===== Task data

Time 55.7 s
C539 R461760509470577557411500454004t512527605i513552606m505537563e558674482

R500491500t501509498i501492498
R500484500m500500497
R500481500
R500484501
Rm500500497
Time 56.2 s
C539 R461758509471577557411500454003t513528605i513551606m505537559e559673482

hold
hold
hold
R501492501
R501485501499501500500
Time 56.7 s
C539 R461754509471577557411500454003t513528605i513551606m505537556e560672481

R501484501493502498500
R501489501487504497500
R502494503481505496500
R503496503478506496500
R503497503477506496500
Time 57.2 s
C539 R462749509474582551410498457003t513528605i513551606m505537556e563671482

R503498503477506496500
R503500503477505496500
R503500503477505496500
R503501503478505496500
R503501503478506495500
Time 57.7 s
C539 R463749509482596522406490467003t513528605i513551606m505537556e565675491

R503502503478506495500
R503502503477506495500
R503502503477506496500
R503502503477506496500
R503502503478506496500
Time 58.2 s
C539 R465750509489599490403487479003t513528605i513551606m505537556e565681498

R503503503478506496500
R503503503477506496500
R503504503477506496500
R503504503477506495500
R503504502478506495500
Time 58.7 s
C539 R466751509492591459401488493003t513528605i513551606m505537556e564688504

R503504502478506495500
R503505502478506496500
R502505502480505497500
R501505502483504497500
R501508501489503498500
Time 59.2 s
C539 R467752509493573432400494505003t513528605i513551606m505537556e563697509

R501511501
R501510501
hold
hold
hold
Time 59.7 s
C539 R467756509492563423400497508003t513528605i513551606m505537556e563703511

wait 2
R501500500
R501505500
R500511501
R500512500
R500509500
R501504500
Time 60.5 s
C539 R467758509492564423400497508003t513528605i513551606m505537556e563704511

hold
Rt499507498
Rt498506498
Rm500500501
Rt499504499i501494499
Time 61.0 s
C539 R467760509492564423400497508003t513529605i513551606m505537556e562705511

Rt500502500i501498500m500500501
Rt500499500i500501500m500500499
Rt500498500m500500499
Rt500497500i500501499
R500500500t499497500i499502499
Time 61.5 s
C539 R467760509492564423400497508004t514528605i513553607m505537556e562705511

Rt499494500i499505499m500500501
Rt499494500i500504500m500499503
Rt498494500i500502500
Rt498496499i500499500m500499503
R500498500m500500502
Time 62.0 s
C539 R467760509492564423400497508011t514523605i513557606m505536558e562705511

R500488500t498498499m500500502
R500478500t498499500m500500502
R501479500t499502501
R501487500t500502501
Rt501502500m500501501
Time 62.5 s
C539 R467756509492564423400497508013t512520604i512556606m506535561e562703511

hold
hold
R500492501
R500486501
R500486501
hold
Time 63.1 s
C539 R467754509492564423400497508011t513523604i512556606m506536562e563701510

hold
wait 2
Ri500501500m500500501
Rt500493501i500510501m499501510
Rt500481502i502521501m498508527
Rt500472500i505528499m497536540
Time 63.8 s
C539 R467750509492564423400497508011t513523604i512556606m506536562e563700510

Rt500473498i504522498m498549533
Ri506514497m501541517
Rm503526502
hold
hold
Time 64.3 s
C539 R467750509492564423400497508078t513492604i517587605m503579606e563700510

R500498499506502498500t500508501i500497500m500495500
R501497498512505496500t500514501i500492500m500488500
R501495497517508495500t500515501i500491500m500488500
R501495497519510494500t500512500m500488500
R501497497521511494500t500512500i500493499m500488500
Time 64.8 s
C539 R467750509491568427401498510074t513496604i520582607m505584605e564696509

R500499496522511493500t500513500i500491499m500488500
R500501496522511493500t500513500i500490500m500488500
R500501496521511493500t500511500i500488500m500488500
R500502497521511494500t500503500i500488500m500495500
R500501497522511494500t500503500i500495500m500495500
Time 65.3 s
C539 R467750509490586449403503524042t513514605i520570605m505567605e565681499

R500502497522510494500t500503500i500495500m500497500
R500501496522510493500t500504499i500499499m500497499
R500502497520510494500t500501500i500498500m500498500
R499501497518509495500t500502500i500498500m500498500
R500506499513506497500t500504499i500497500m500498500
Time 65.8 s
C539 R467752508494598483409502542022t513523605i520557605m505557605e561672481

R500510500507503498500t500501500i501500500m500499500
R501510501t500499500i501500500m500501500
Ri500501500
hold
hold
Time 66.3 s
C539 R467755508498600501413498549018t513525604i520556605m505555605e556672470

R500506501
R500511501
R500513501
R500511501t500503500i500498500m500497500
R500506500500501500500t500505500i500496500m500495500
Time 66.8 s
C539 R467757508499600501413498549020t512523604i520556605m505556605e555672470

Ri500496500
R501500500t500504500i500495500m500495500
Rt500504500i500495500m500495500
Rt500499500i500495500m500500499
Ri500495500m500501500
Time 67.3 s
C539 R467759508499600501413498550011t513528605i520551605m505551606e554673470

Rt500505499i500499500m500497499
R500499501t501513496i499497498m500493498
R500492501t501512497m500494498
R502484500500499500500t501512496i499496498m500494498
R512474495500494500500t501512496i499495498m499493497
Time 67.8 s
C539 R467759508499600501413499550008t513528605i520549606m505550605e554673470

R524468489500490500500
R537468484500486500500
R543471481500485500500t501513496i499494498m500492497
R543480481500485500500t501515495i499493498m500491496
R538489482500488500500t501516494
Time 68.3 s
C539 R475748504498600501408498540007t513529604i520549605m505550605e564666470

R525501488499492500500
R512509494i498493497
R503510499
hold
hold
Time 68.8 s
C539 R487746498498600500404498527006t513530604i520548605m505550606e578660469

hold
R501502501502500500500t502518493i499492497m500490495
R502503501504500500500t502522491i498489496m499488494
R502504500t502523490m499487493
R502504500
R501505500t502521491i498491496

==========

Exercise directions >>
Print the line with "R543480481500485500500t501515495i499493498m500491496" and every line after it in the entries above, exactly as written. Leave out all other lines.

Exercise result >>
R543480481500485500500t501515495i499493498m500491496
R538489482500488500500t501516494
Time 68.3 s
C539 R475748504498600501408498540007t513529604i520549605m505550605e564666470

R525501488499492500500
R512509494i498493497
R503510499
hold
hold
Time 68.8 s
C539 R487746498498600500404498527006t513530604i520548605m505550606e578660469

hold
R501502501502500500500t502518493i499492497m500490495
R502503501504500500500t502522491i498489496m499488494
R502504500t502523490m499487493
R502504500
R501505500t502521491i498491496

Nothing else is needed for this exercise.